很快,就到了西大营门口。营门紧闭,几个士兵守在门口,手里的长枪握得紧紧的,脸上带着紧张。朱福友刚想上前,就听到营里传来争吵声,是孙海兵的声音:“你们凭啥抓俺?俺就是跟士兵们唠唠家常,又没犯法!”
“唠家常?” 一个粗嗓门的声音响起,是李虎的副将周勇,“你分明是来煽动士兵的!李总兵说了,再让我们看到你,就把你关进大牢!”
朱福友赶紧绕到营墙后面,看到孙海兵被两个士兵按在地上,手里的布兜掉在一边,包子散了一地。几个士兵站在旁边,脸上满是犹豫,显然是不想动手,但又不敢违抗周勇的命令。
“住手!” 朱福友大喊一声,从营墙后跳了出来,张新泉和陈丰兵也跟着跳了出来。
周勇看到他们,脸色一变:“朱福友?张新泉?你们怎么来了?这里是军营,不是你们撒野的地方!”
“军营就可以随便抓人吗?” 朱福友往前走了一步,目光扫过地上的孙海兵,“孙海兵只是来送包子,跟士兵们聊聊,犯了哪条律法?你们要是再不放人,我就去知府大人那里告你们滥用职权!”
张新泉也往前一步,后天九重后期的气息压得人胸口发闷:“我劝你们最好放了他,不然别怪我不客气。”
周勇心里发怵,他知道张新泉的实力,自己根本不是对手。但他又不敢违抗李虎的命令,只能硬着头皮说:“这是李总兵的命令,我不能放……”
他的话还没说完,就听到营里传来一阵骚动,几个士兵跑了过来,对着周勇说:“副将,不好了!兄弟们不愿意抓孙大哥,还说要去找李总兵评理,说不该欺负流民!”

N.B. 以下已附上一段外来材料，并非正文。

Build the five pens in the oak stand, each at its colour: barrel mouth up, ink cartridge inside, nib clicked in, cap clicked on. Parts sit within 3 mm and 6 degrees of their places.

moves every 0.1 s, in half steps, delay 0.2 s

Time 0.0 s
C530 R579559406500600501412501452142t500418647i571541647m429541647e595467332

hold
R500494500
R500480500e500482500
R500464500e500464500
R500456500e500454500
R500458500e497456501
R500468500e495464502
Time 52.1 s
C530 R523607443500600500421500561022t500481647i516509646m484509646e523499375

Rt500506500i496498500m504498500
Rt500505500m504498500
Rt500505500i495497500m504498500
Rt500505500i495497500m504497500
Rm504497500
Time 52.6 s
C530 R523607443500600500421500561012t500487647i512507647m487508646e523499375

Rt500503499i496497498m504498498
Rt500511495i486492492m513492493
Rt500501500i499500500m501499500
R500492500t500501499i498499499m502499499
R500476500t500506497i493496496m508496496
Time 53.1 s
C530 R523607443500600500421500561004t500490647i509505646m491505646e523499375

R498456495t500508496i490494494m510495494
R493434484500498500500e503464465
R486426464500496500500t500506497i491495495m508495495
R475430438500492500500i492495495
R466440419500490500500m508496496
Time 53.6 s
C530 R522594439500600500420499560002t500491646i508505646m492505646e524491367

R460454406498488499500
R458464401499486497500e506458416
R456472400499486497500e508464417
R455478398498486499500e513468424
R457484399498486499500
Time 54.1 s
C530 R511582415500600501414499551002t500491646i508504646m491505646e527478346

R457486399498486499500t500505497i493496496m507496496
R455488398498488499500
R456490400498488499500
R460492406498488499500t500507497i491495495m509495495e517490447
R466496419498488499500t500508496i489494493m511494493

周勇脸色大变,他没想到士兵们会这么快动摇。原来孙海兵来的时候,跟士兵们聊起家里的妻儿,还拿出包子分给他们,士兵们大多是青州本地人,家里也有流民亲戚,听了孙海兵的话,心里都不是滋味,早就不想帮李虎做事了。
“你们……” 周勇还想呵斥,却被一个士兵打断:“副将,孙大哥是个好人,他没做错什么,咱们不能抓他!要是李总兵怪罪,俺们担着!”
越来越多的士兵围了过来,都站在孙海兵这边。周勇看着眼前的情景,知道再坚持下去只会闹得更僵,只能咬着牙说:“放了他!”
士兵们立刻松开手,把孙海兵扶了起来。孙海兵揉了揉胳膊,对着士兵们拱了拱手:“多谢各位兄弟,俺知道你们都是好人,只是身不由己。”
周勇瞪了孙海兵一眼,转身往营里走,走了几步又停下来,回头说:“李总兵已经知道你们在挖西北角的通道,他说那是朝廷的地方,不让你们挖,还说要去跟韩将军理论。”
朱福友心里一沉,李虎这是想借通道的事找韩将军的麻烦。“我们知道了,多谢周副将提醒。”
等周勇走了,孙海兵才松了口气:“刚才吓死俺了,还以为要被关进大牢。不过这些士兵也挺好的,就是周勇太坏了,一直针对俺。”
“你这次做得很好,用道理和共情说服了士兵,比硬拼强多了。” 朱福友拍了拍他的肩膀,“不过李虎已经知道通道的事,肯定会找韩将军的麻烦,咱们得赶紧回将军府,跟韩将军商量对策。”